The universe sends mysterious signals from all over the sky. We don’t really know what these are or what constitutes them; But a new analysis of where they come from gives us clues about the sources of the strange emissions we call fast radio bursts (FRBs).

An international team led by astronomer Kriti Sharma of the Caltech Institute conducted a census and determined that FRBs are most likely to come from galaxies with relatively young stellar populations. This is somewhat expected. What the researchers didn’t expect was that these galaxies would be quite large and contain many stars, which is actually quite rare.

This suggests that there may be something unusual in the way FRBs are produced.

We already have a pretty good idea of ​​what FRBs are. First, an explanation: This is a very strong but very brief emission of radio light, lasting from fractions of a millisecond to several seconds. They come from all over the sky, their sources millions to billions of light-years away, and they often appear to shine once and never shine again.

This makes them impossible to predict and difficult to track, but with extensive research we are getting better at spotting them and better identifying their host galaxies.

As for what these are, we pay attention to that as well. Spoiler alert: It’s not aliens. In contrast, the first FRB detected in the Milky Way in 2020 was associated with a magnetar, a type of neutron star with a magnetic field 1000 times stronger than a normal neutron star. Prolonged interaction between an object’s magnetic field and gravity can cause meteor showers, which send flashes of radio light into the sky.

Not all FRBs behave the same way, so it is possible to have more than one source type. Narrowing down the location of these sources gives us information about the environmental conditions that caused them, which helps us understand what they are.

In a new effort to detect and localize FRBs, Sharma and colleagues collected observations using a radio interferometer called the Deep Synoptic Array. They carefully examined the properties of 30 large FRB galaxies and determined that radio bursts typically originate from galaxies with young star populations.

This is not surprising if the FRB precursors are magnetars. Neutron stars are the collapsed cores of massive stars that become supernova through core collapse, and the lifespan of massive stars is shorter than that of smaller stars. Magnetars are young neutron stars, so we expect to find them in places where most stars are young and short-lived.
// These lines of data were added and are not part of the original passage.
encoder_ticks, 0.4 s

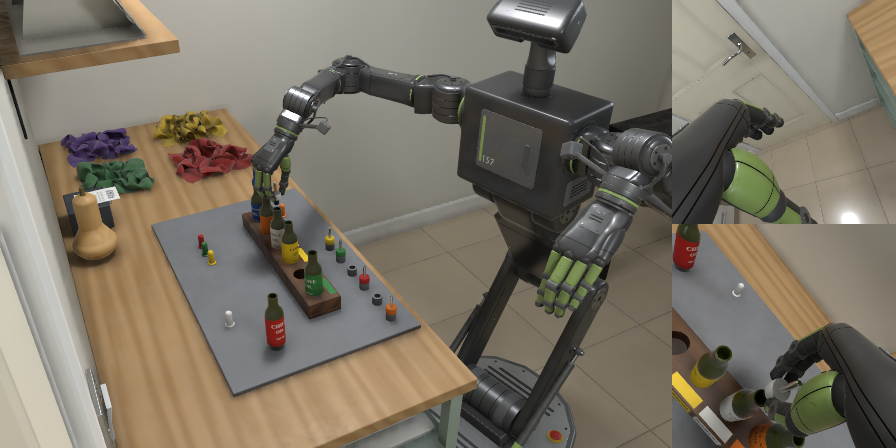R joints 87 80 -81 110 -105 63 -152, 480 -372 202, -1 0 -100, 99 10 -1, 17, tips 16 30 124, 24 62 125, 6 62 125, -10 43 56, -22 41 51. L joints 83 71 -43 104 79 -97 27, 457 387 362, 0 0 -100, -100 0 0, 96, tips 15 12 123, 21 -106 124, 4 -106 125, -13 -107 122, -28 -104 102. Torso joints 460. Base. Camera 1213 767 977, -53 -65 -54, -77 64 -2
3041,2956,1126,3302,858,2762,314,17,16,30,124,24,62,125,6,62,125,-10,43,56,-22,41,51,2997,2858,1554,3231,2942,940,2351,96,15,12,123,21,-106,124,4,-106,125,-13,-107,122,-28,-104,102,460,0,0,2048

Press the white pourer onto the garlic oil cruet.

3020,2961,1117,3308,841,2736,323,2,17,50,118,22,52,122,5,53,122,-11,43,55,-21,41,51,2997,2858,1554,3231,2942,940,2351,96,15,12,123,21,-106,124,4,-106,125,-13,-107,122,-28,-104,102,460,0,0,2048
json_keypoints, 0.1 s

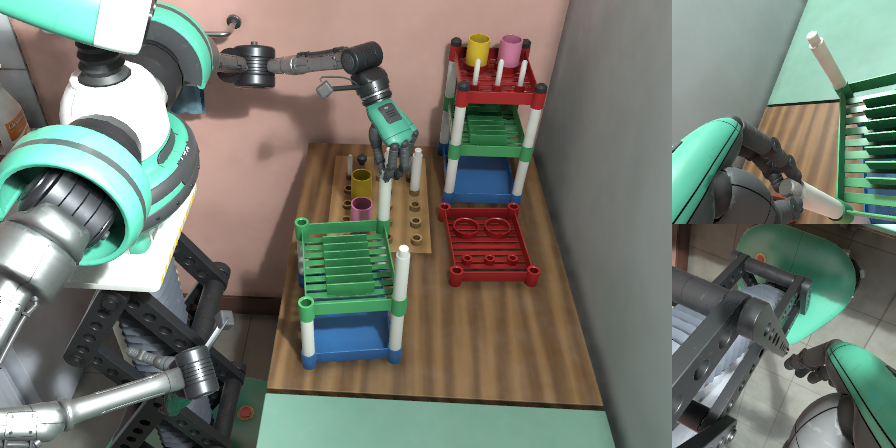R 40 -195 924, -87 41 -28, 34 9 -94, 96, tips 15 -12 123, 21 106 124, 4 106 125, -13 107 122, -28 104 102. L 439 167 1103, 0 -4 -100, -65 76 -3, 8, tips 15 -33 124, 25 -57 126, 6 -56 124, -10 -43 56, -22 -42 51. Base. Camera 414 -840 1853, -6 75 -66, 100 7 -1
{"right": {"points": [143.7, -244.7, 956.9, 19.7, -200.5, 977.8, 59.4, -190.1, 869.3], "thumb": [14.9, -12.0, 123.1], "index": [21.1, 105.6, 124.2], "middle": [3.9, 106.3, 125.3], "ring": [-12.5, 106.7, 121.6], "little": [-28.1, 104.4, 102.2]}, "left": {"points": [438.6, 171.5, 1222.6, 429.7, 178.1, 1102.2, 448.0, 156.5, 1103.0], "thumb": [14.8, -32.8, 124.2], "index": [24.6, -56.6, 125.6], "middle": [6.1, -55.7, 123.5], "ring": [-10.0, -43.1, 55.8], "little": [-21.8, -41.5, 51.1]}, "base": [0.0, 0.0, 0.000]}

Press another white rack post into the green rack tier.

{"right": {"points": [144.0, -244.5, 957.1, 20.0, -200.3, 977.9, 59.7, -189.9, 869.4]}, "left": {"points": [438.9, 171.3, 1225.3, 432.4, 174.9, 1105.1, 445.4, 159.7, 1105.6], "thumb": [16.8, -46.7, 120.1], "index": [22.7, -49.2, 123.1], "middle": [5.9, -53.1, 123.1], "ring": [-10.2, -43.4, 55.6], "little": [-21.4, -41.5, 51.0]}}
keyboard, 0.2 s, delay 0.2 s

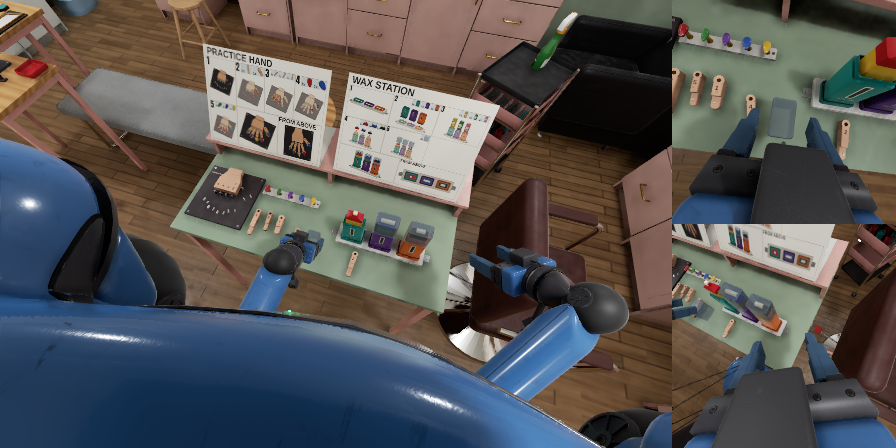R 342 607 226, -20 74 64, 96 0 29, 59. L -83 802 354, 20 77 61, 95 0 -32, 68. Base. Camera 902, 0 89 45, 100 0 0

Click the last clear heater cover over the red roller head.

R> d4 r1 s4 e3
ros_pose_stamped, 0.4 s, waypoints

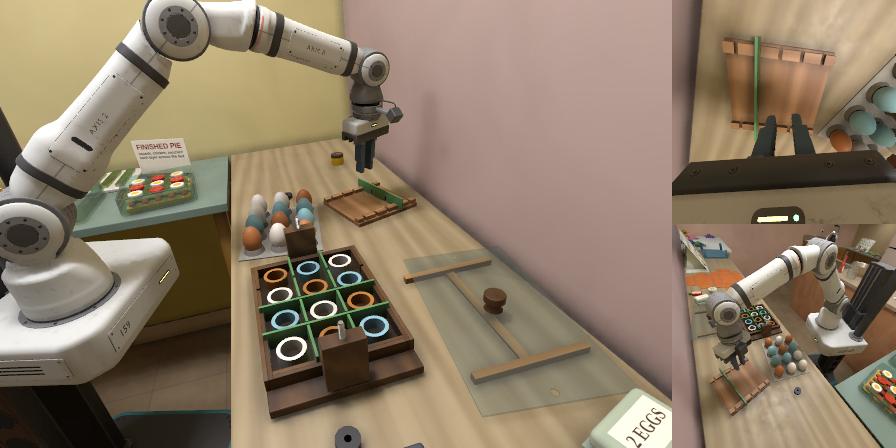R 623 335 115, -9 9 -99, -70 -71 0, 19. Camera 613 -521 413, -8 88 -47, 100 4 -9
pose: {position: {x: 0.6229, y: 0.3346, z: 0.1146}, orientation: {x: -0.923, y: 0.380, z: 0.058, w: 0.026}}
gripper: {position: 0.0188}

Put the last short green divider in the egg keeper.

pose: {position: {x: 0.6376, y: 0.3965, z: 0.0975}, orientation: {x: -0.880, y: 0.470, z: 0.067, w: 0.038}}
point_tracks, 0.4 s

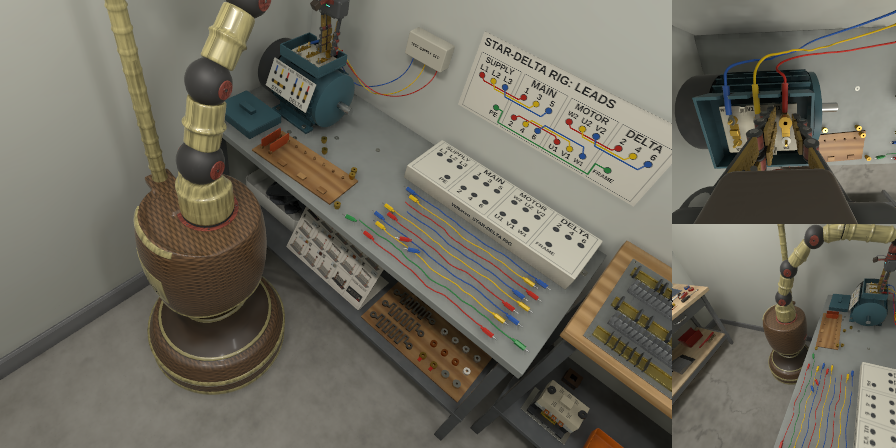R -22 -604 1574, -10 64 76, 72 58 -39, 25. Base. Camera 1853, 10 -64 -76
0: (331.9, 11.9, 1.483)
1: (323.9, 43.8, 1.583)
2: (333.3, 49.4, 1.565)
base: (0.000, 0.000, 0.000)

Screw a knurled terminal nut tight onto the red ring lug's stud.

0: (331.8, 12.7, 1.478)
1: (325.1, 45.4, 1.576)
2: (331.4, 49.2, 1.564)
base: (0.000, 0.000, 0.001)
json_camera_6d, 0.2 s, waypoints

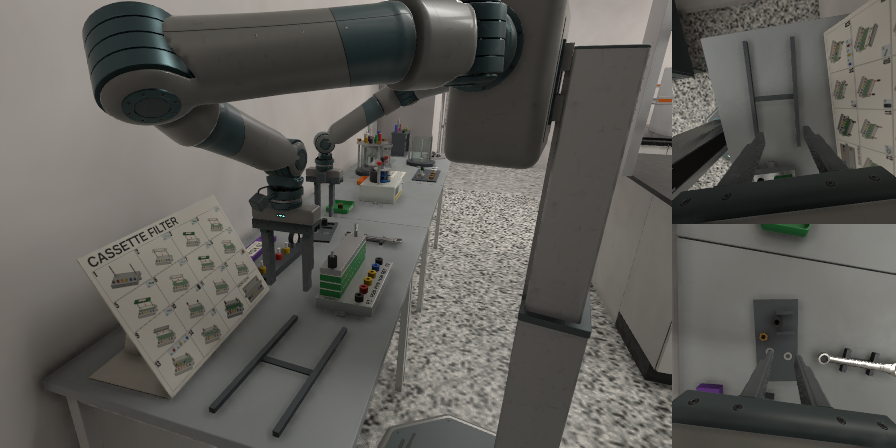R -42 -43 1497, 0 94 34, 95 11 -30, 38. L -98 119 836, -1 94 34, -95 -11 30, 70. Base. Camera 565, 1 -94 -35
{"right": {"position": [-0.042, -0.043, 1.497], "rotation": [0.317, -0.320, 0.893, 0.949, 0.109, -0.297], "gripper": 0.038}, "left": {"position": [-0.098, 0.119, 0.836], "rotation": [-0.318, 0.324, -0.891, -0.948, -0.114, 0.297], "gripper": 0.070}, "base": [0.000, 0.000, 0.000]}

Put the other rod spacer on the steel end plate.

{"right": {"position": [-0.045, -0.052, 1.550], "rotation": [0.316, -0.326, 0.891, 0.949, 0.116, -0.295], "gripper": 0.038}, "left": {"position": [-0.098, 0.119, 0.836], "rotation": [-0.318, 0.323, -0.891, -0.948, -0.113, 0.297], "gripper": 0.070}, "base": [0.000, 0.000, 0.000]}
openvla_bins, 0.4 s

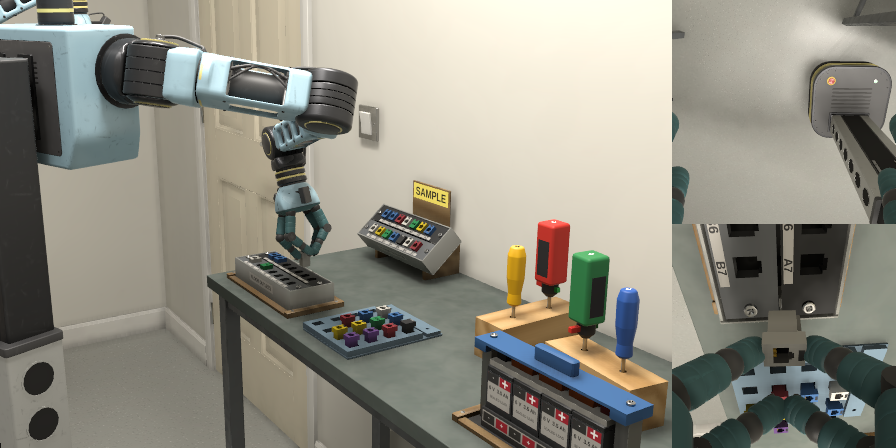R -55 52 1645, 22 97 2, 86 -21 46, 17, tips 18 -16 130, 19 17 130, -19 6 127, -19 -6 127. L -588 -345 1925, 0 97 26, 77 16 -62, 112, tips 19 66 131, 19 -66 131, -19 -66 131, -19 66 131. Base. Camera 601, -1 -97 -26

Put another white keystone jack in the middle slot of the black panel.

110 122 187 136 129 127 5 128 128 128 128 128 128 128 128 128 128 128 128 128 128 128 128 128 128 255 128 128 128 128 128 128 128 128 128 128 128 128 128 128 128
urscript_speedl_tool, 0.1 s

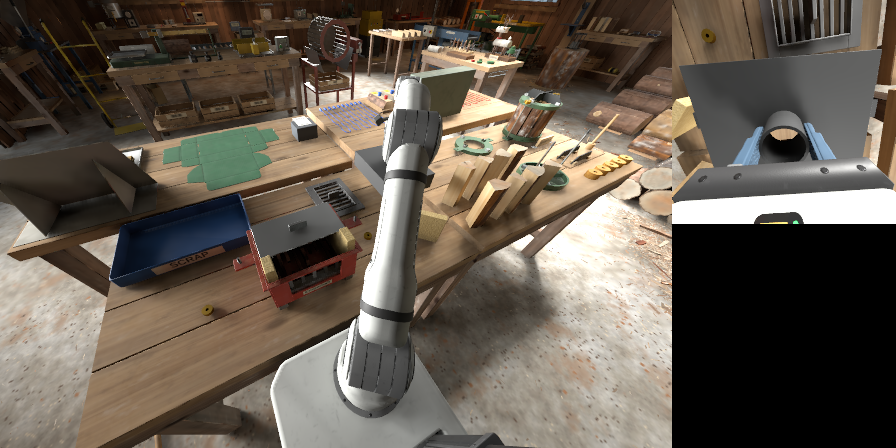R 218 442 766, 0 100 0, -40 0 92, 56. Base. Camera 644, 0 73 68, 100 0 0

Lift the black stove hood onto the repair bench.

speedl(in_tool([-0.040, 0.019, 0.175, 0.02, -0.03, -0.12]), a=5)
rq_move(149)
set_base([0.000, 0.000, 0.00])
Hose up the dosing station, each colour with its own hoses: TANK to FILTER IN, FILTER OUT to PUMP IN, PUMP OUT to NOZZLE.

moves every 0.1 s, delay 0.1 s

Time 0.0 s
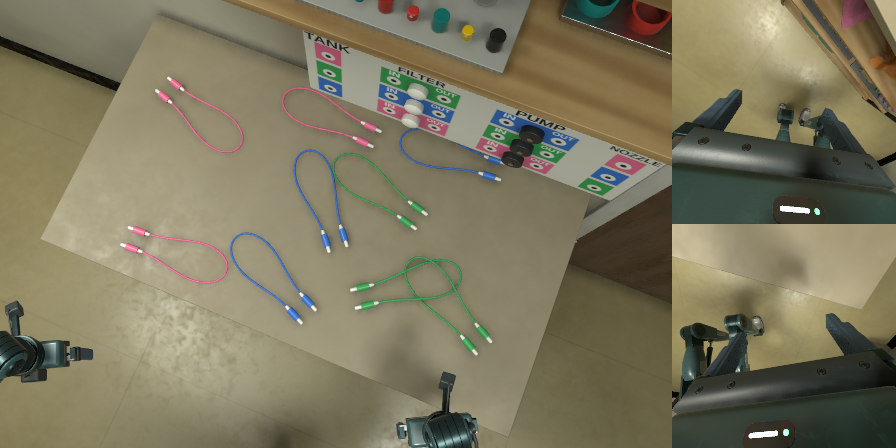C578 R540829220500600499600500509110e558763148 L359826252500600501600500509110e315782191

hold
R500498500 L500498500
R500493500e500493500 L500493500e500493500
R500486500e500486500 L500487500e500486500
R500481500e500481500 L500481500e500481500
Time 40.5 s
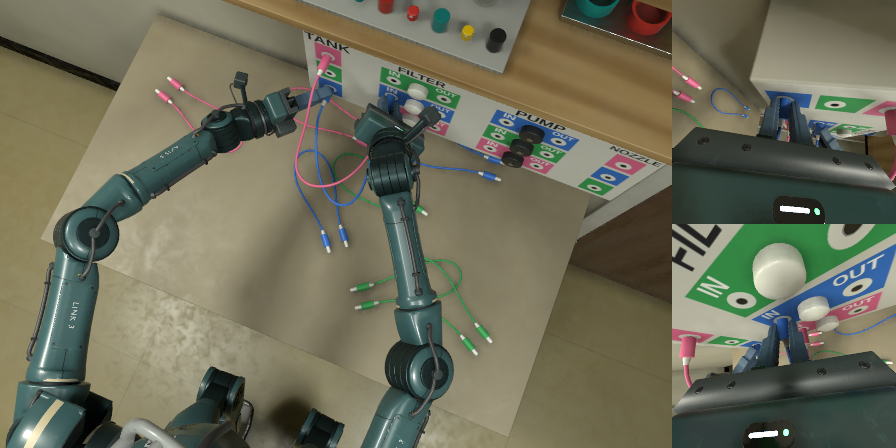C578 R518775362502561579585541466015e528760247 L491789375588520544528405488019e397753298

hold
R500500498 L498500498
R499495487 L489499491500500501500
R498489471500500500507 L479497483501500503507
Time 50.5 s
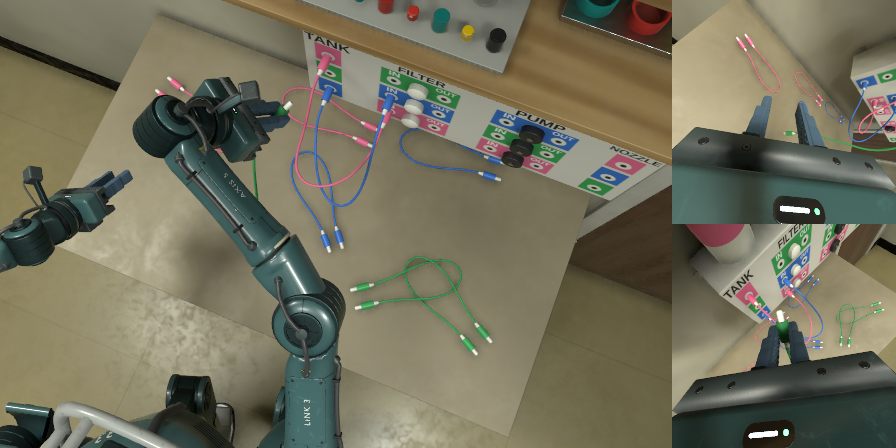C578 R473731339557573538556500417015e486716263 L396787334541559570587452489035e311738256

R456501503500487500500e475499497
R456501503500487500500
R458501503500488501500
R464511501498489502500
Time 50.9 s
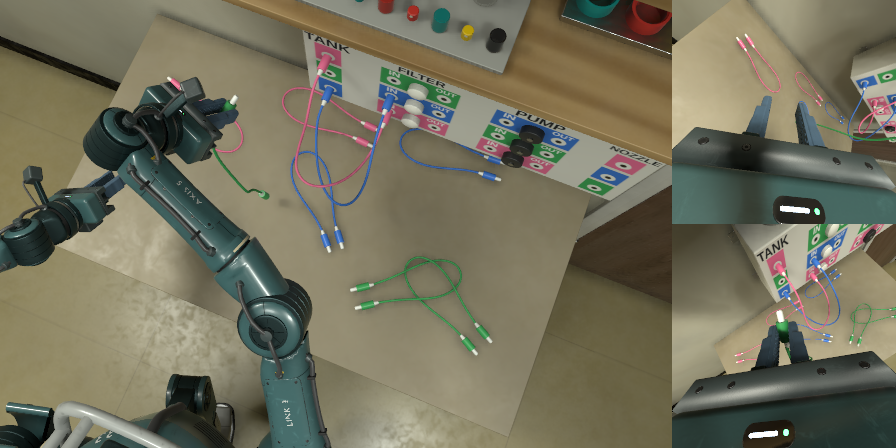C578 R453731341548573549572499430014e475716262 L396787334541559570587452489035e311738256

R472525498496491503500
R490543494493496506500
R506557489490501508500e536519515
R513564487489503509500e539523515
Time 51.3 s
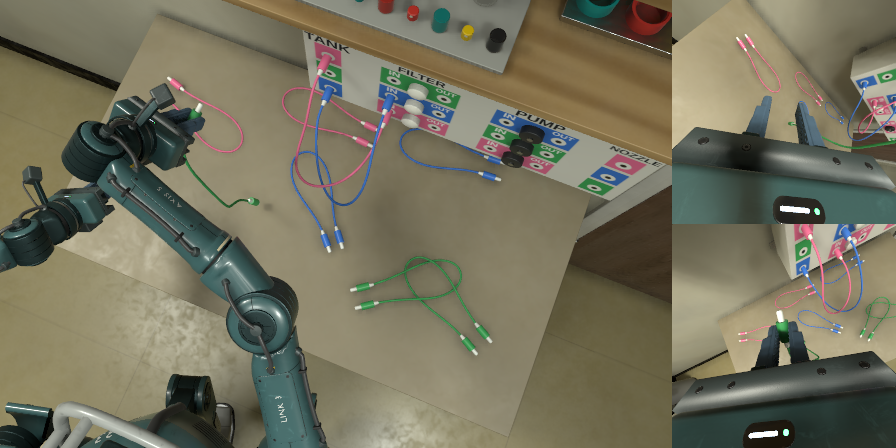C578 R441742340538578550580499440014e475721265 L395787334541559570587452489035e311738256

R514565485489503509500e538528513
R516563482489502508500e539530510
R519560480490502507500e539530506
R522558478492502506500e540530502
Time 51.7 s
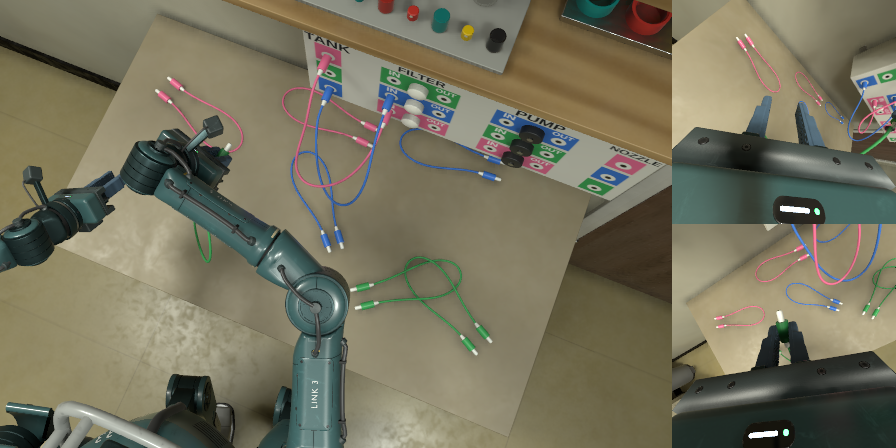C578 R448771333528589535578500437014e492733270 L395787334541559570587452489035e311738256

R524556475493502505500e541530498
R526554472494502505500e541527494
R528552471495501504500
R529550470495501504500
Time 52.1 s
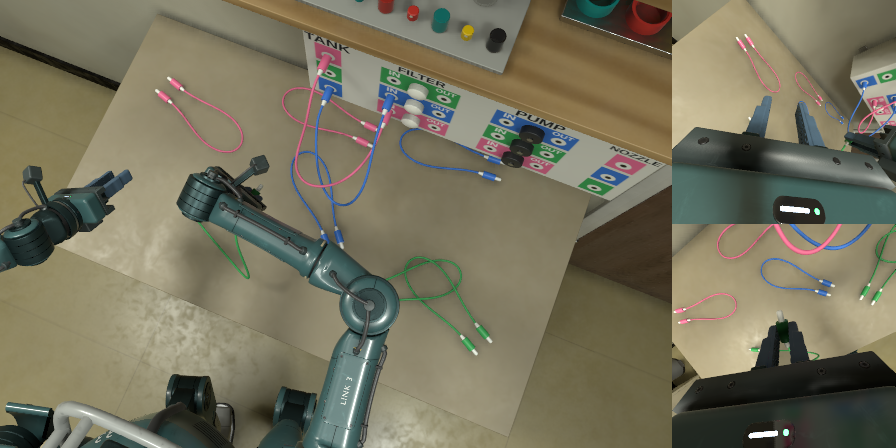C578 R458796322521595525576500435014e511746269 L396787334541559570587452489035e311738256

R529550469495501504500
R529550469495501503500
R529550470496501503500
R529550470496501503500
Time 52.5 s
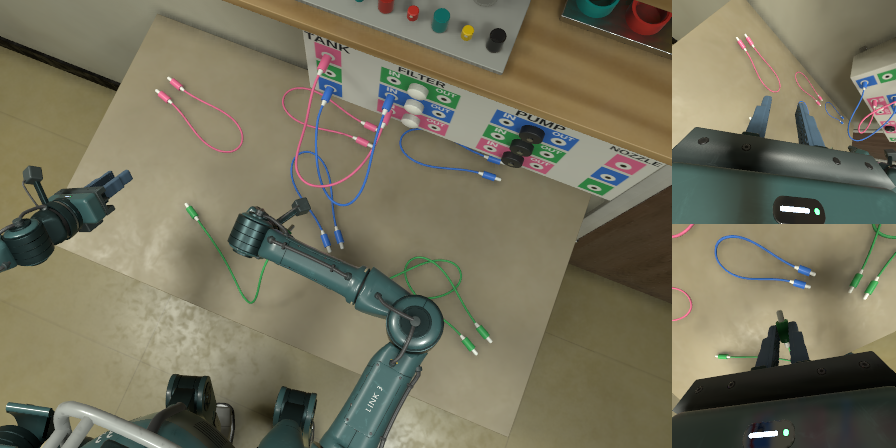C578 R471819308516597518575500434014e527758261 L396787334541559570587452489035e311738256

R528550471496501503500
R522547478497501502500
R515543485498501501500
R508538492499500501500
Although some FRBs have been previously detected in old stellar populations and low-mass galaxies, the team’s analysis found that the most common precursors are high-mass galaxies with young stars. This suggests that massive young stellar environments are important for the formation of FRB precursors; If it weren’t, we’d see a wider distribution of galaxy types.

The reason for this is unknown, but researchers believe the metallic structure of these massive star-forming galaxies may play a role. Massive galaxies tend to have much higher metal contents and form heavier stars than less massive galaxies.

But there is another problem. Supernova core collapses occur at a rate similar to the rate of star formation in the universe. If FRB-producing magnetars form in this way, the FRB distribution should be generally consistent with the distribution of collapsing supernovae, even for low-mass galaxies, but this is not the case. This suggests that core collapse magnetars are not the main progenitor of FRBs.

The team ran simulations and found a solution. FRB-emitting magnetars can be formed by the merger of binary stars. This is more likely in environments with larger stars, such as the galaxies the researchers identified.

We still don’t have a complete explanation for the origin of FRBs, but the research greatly strengthens the case for magnetars and suggests that special conditions play a role in the formation of these magnetars.

Studies of FRBs are still ongoing, but astronomers are constantly discovering new, strange signals. The more we find, the more data we can collect to solve the mystery of the origin of FRBs. This is an incredibly exciting time to be alive and studying the stars. The study was published on: Nature.